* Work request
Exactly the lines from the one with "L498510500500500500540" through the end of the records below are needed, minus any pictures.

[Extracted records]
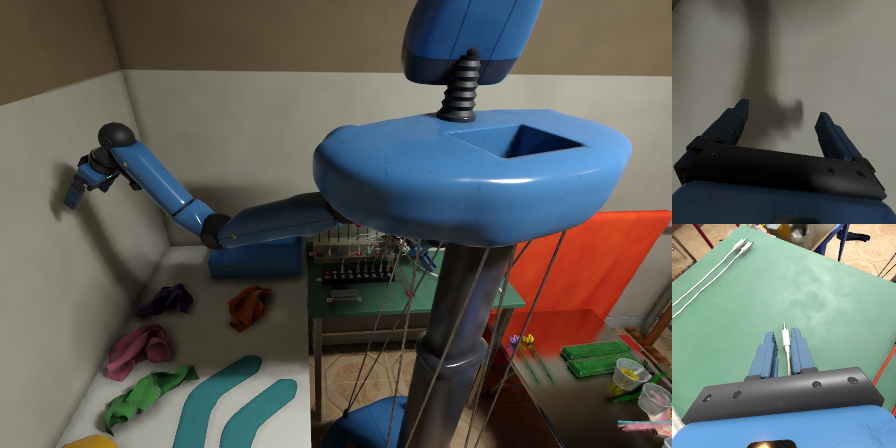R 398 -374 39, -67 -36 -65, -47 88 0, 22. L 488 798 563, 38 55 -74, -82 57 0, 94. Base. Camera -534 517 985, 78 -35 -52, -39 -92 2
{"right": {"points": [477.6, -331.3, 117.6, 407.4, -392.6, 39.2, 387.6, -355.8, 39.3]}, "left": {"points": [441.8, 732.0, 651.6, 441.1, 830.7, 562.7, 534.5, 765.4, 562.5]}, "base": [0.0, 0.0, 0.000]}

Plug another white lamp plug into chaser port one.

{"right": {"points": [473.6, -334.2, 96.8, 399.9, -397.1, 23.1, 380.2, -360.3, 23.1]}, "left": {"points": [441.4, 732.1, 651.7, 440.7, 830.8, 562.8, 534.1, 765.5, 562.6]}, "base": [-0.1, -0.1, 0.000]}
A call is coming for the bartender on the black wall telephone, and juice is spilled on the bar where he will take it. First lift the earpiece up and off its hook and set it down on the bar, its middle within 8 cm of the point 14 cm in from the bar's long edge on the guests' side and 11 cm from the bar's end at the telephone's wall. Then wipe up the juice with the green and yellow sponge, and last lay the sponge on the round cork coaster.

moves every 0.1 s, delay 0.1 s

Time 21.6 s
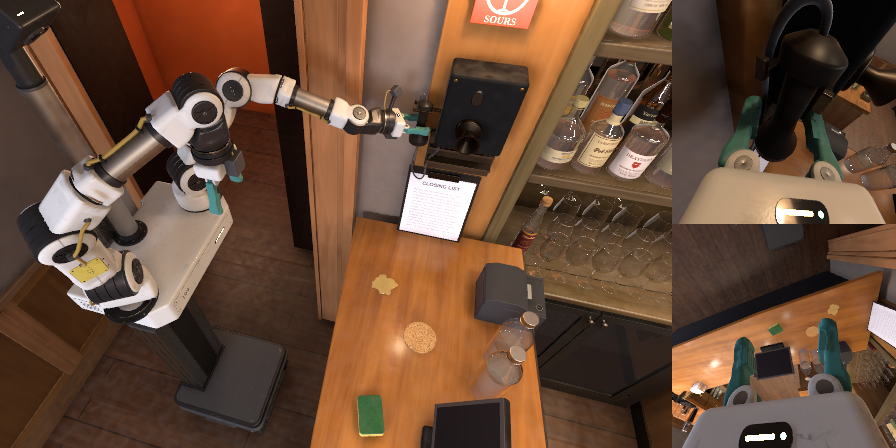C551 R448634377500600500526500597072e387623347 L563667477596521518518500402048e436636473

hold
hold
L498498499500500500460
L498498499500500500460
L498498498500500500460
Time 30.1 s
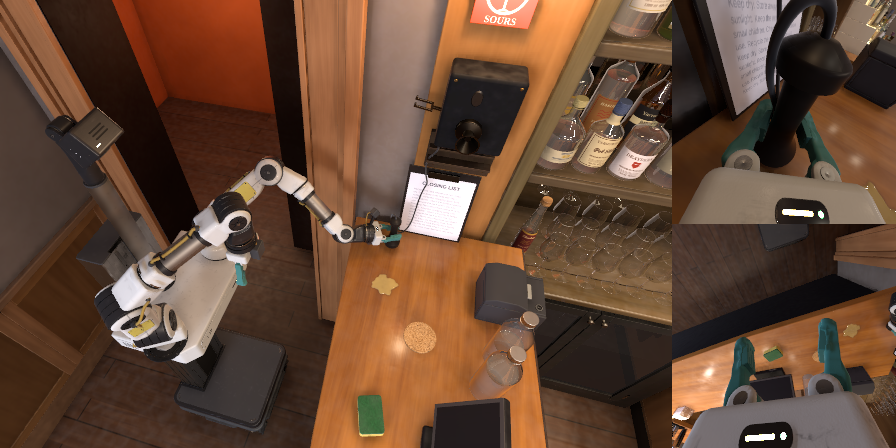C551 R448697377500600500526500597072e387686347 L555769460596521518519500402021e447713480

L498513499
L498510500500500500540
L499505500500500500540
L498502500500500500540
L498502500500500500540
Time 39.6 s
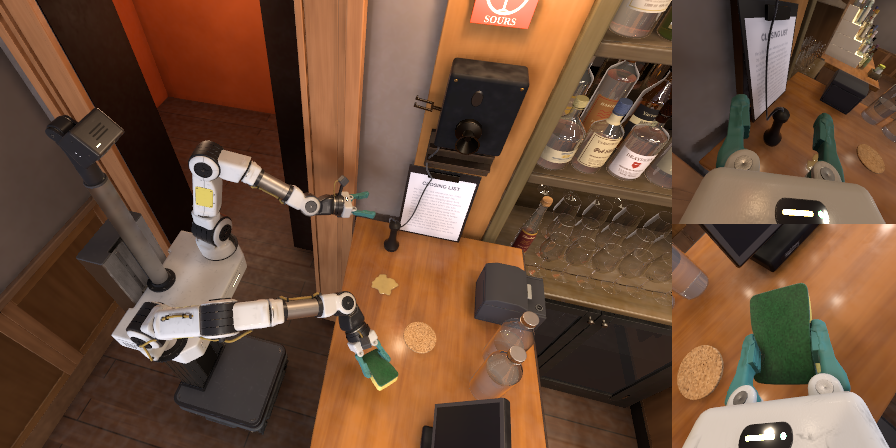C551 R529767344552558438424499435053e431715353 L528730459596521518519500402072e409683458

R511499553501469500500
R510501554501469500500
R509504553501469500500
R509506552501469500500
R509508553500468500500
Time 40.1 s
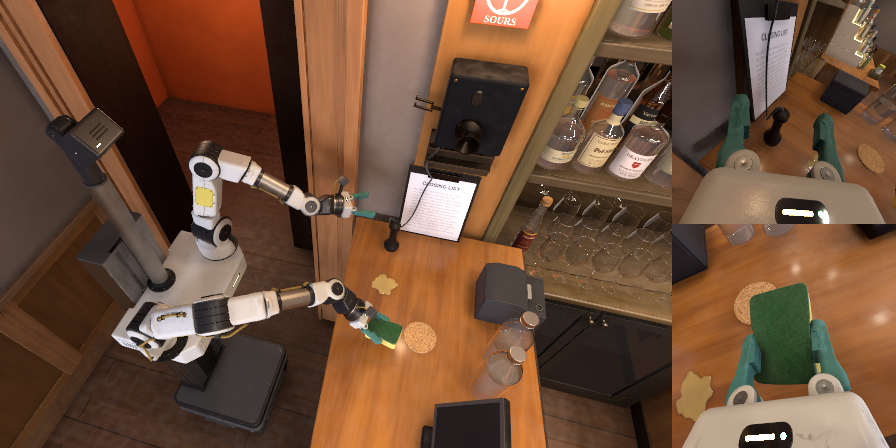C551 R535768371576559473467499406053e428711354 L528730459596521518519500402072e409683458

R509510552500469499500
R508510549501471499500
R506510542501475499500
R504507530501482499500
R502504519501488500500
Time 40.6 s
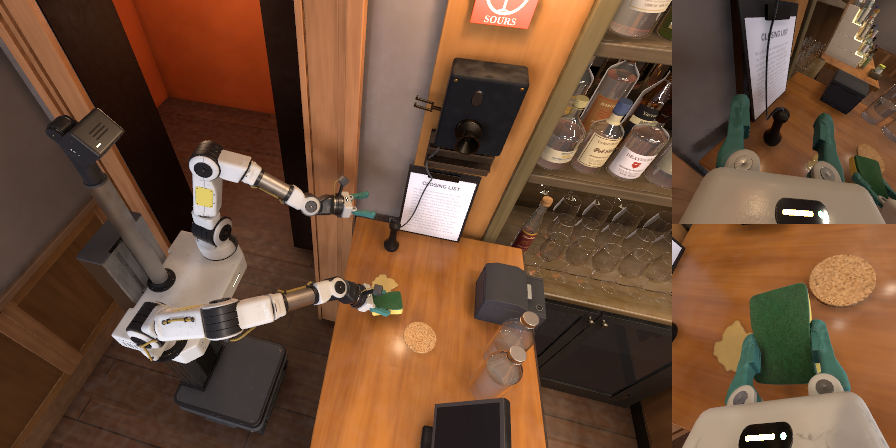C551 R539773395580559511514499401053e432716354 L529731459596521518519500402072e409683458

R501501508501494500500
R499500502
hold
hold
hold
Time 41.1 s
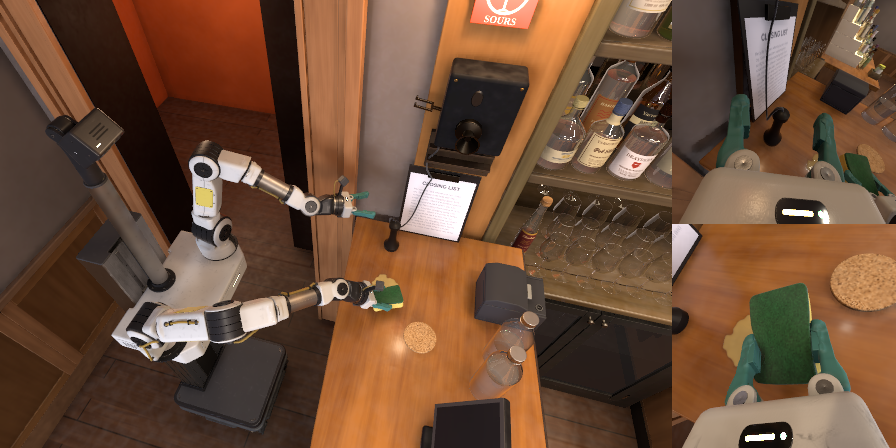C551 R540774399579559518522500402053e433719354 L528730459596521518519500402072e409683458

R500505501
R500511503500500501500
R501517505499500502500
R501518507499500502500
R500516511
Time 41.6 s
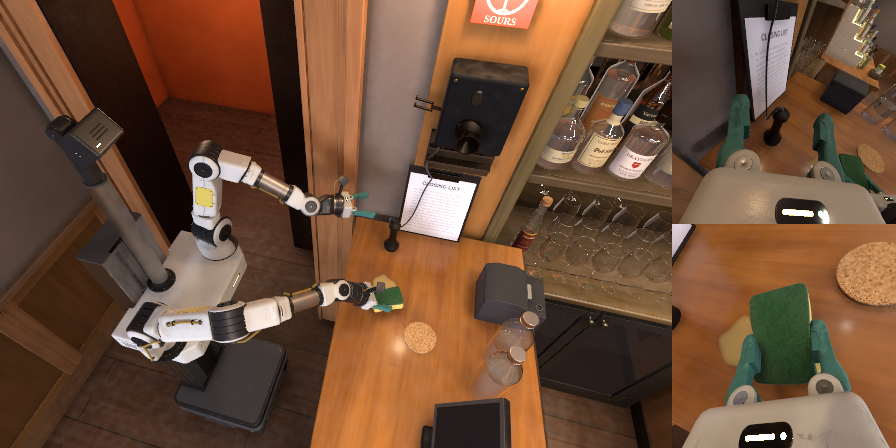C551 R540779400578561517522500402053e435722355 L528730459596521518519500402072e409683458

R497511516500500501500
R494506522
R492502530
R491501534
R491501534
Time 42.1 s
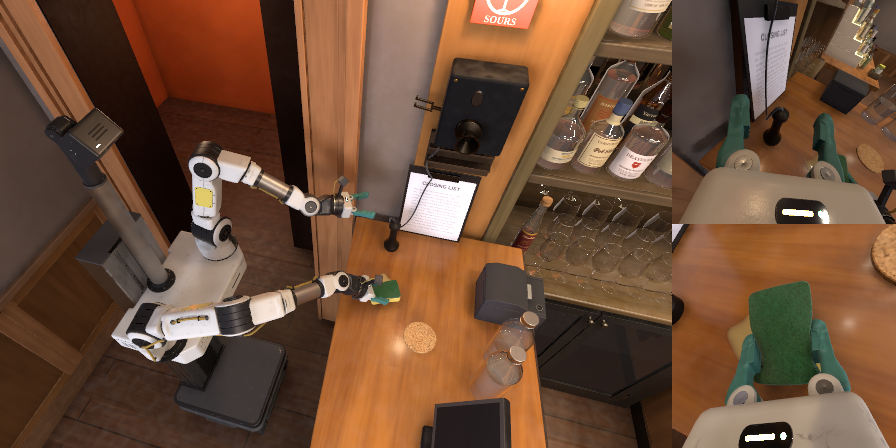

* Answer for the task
L498510500500500500540
L499505500500500500540
L498502500500500500540
L498502500500500500540
Time 39.6 s
C551 R529767344552558438424499435053e431715353 L528730459596521518519500402072e409683458

R511499553501469500500
R510501554501469500500
R509504553501469500500
R509506552501469500500
R509508553500468500500
Time 40.1 s
C551 R535768371576559473467499406053e428711354 L528730459596521518519500402072e409683458

R509510552500469499500
R508510549501471499500
R506510542501475499500
R504507530501482499500
R502504519501488500500
Time 40.6 s
C551 R539773395580559511514499401053e432716354 L529731459596521518519500402072e409683458

R501501508501494500500
R499500502
hold
hold
hold
Time 41.1 s
C551 R540774399579559518522500402053e433719354 L528730459596521518519500402072e409683458

R500505501
R500511503500500501500
R501517505499500502500
R501518507499500502500
R500516511
Time 41.6 s
C551 R540779400578561517522500402053e435722355 L528730459596521518519500402072e409683458

R497511516500500501500
R494506522
R492502530
R491501534
R491501534
Time 42.1 s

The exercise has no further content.